The limits of artificial intelligence
According to James Meachin, occupational psychologist for the British consultancy firm Pearn Kandola, the current limits of artificial intelligence systems applied to Personnel selection processes are essentially of two types. First of all, there is a basic limit to be considered, common in general to audiovisual content recording and analysis software, Meachin told BBC. Even well-known and improved voice assistants such as those from Google, Amazon and Apple still have difficulty, for example, in understanding all the words spoken by people with a strong regional accent (a well-known example in the UK is the Scottish one). In the case of a correct transcription of the text, the second difficulty is of a semantic type and concerns the meaning to be assigned to the words in the absence of a context, whereas a human evaluation would be able to grasp all the nuances quite easily.

Sandra Wachter, associate professor of law at the University of Oxford, spoke to the author of the article on the BBC about the problem perhaps best known and discussed in the debate on artificial intelligence. According to Wachter, which specializes in data protection and anti-discrimination laws, at present the risk of basing the recruitment of personnel on advanced selection algorithms – without adequate testing phases and error correction procedures – is to neglect some categories of people who are exceptions or minorities in the starting data.

Wachter believes that a selection system based on machine learning but not adequately tested would end up reinforcing rather than eliminating the effects of those biases already present upstream of the data used for training. “Who were the directors in the past? Who were the teachers at Oxford in the past? The algorithms will then select more men », warns Wachter, co-author of a scientific article that proposes notions of“ algorithmic equity ”which has also been used for some time by Amazon. The tests proposed in the article, useful for identifying unintended cognitive biases present in data sets, are in fact part of a suite available for customers of Amazon Web Services, the division of the company that deals with providing cloud systems.
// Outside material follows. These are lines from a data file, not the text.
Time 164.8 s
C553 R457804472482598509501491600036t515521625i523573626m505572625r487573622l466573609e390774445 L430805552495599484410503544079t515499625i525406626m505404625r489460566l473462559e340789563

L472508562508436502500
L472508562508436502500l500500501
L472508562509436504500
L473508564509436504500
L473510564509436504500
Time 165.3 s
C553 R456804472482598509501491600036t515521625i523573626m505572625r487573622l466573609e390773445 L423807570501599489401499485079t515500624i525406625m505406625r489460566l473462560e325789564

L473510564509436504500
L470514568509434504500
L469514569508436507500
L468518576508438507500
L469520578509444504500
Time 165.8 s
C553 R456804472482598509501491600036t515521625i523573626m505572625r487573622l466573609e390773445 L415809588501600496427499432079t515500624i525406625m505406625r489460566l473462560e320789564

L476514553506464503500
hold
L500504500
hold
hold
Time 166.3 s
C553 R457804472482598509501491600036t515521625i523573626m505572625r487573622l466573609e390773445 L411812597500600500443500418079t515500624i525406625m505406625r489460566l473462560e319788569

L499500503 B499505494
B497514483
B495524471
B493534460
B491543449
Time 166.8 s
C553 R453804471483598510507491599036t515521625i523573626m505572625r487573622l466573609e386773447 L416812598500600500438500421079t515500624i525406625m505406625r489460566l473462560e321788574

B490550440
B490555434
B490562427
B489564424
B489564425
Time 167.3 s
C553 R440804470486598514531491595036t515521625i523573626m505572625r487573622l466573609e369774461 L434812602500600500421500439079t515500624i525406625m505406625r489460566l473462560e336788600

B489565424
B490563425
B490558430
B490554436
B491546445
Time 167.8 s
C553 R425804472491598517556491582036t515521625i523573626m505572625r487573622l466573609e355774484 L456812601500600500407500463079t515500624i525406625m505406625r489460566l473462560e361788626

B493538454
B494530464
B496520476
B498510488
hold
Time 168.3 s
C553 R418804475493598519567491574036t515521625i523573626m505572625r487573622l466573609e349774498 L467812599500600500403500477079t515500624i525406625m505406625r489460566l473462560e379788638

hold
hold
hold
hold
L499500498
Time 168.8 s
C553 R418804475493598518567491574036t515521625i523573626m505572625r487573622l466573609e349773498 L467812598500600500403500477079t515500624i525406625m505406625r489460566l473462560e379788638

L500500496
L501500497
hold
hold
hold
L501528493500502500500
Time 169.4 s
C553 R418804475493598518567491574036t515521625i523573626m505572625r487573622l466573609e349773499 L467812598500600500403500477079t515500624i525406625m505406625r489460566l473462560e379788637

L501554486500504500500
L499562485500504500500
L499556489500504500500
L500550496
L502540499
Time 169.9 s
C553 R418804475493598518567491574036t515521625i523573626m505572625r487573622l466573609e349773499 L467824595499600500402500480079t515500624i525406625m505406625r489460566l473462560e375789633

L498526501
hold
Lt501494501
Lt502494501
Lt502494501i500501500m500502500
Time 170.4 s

In New York, the city council recently discussed a law proposed by Democratic councilor Laurie Cumbo that would at least partially regulate the use of artificial intelligence systems in personnel selection. If approved, it would oblige companies to openly declare the possible use of such software in evaluating candidate profiles. Companies should also undergo annual reviews of technology tools, to ensure that selection processes are not conditioned by bias, and to make the results available to customers.

– Read also: The ethics of artificial intelligence

The bill – viewed favorably by several companies, including Pymetrics – has not found unanimous support and has indeed fueled some perplexity regarding the issues it would leave unresolved or aggravate. Some artificial intelligence experts – also supported by authoritative groups such as the National Association for the Advancement of Colored P eople (NAACP), one of the first civil rights associations in the United States – find the measure suggested by Cumbo impractical. Granted that a shared auditing standard can guarantee the absence of biases in the automated selection processes, any flaws or imperfections of that auditing model would only strengthen the existing discriminatory structures by giving them a sort of illegitimate quality certificate.

To be opposed to Cumbo's proposal are the advisors who believe that the software that uses artificial intelligence can identify and correct any biases present in the personnel selection procedures, rather than accentuating them. Therefore, they fear that introducing too strict regulations could make their use unfavorable, thus paradoxically making selections more unfair.